Jean‑Paul Belmondo : les confidences de son fils Paul sur la dispersion de ses cendres
Début juillet, Paul Belmondo, fils de l’acteur Jean‑Paul Belmondo, était l’invité de l’émission Domino diffusée sur ABC TALK TV. L’acteur de 63 ans, également consultant pour Eurosport et comédien à l’affiche d’une pièce parisienne jusqu’au 26 septembre, est revenu sur des moments de sa vie personnelle et professionnelle, dont une anecdote inattendue liée à la dispersion des cendres de son père.

Paul Belmondo, qui figure parmi les quatre enfants de Jean‑Paul Belmondo — Florence, Patricia, Stella et Paul — est depuis plusieurs années sur les planches avec la pièce Le Complexe des inséparables à l’Apollo Comedy à Paris. Le 6 septembre prochain marquera le cinquième anniversaire de la disparition de Jean‑Paul Belmondo, décédé à Paris à l’âge de 88 ans, un symbole durable pour le cinéma français à travers des titres comme L’Héritier, Le Magnifique ou Le Professionnel.
Lors de cet entretien d’un peu plus d’une heure mené par Florence Belkacem, Paul Belmondo a abordé plusieurs sujets : son goût pour les sports mécaniques, sa conception de la vie, le deuil familial — notamment la perte de ses parents, nés et décédés à quinze jours d’intervalle — ainsi que son rapport à l’héritage artistique de son père. Il a aussi évoqué sa vie privée, mentionné dans la presse comme l’ex‑compagnon de Luana Belmondo et le père de Giacomo et Victor.

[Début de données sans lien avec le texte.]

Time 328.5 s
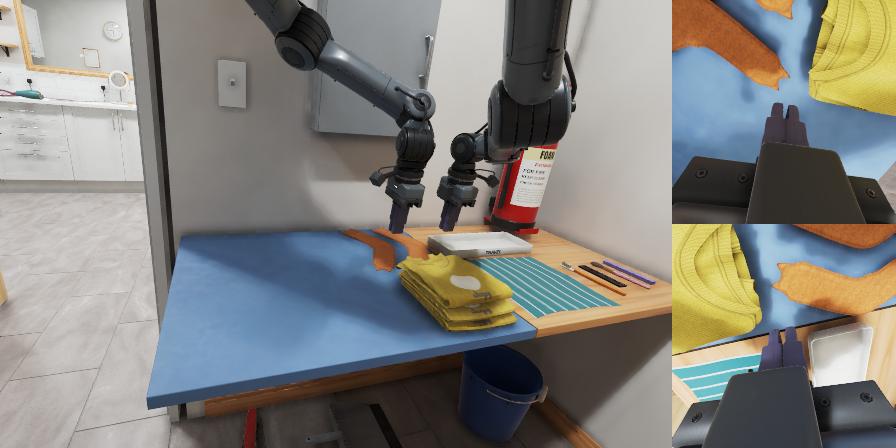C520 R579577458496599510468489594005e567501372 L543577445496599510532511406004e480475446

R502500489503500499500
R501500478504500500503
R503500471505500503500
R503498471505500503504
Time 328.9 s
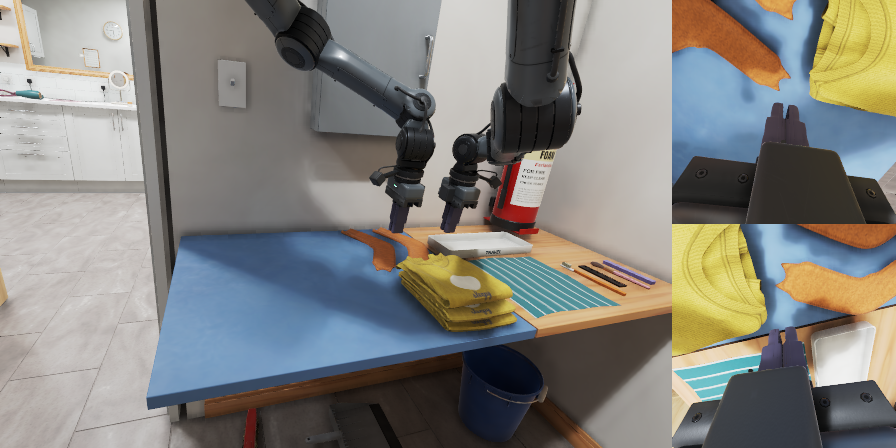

Paul Belmondo raconte une péripétie lors de la dispersion des cendres de son père
Sur le plateau d’ABC TALK TV, Paul Belmondo a raconté une scène qu’il qualifie de surprenante lors du transfert des cendres de son père vers Piriac‑sur‑Mer, en Loire‑Atlantique, lieu de l’enfance de Jean‑Paul Belmondo. Selon ses propos, la veille au soir il a tenté sans succès de réserver un taxi.

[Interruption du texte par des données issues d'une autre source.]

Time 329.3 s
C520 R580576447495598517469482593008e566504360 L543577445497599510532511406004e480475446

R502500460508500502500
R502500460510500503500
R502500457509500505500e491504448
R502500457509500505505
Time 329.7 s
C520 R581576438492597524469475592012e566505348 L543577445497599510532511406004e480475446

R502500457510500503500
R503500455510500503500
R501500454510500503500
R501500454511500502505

« La veille au soir, j’essaie de réserver un taxi et je n’arrive pas à réserver », a‑t‑il expliqué en relatant les difficultés accumulées le matin même. Après plusieurs tentatives, les taxis contactés déclinaient la course en affirmant que ce n’était pas leur route. Face au risque de manquer son train, il a finalement opté pour le métro, transportant avec lui le sac contenant l’urne.
Dans le récit qu’il a livré sur l’antenne, Paul Belmondo se souvient du moment précis où, à bord du métro parisien, il a constaté que la ligne qu’il empruntait passait par le pont de Bir‑Hakeim. « Je suis là avec le sac, avec l’urne de mon père […] et, d’un seul coup, je regarde la ligne et je me rends compte qu’on passe par Bir Hakeim et qu’on va prendre le pont de Bir Hakeim », a‑t‑il rapporté, ajoutant la phrase prononcée en lui‑même : « Espèce d’enfoiré, tu voulais refaire un tour sur le pont de Bir Hakeim ». Le pont de Bir‑Hakeim est notamment connu pour avoir servi de décor à une scène du film Peur sur la ville en 1975.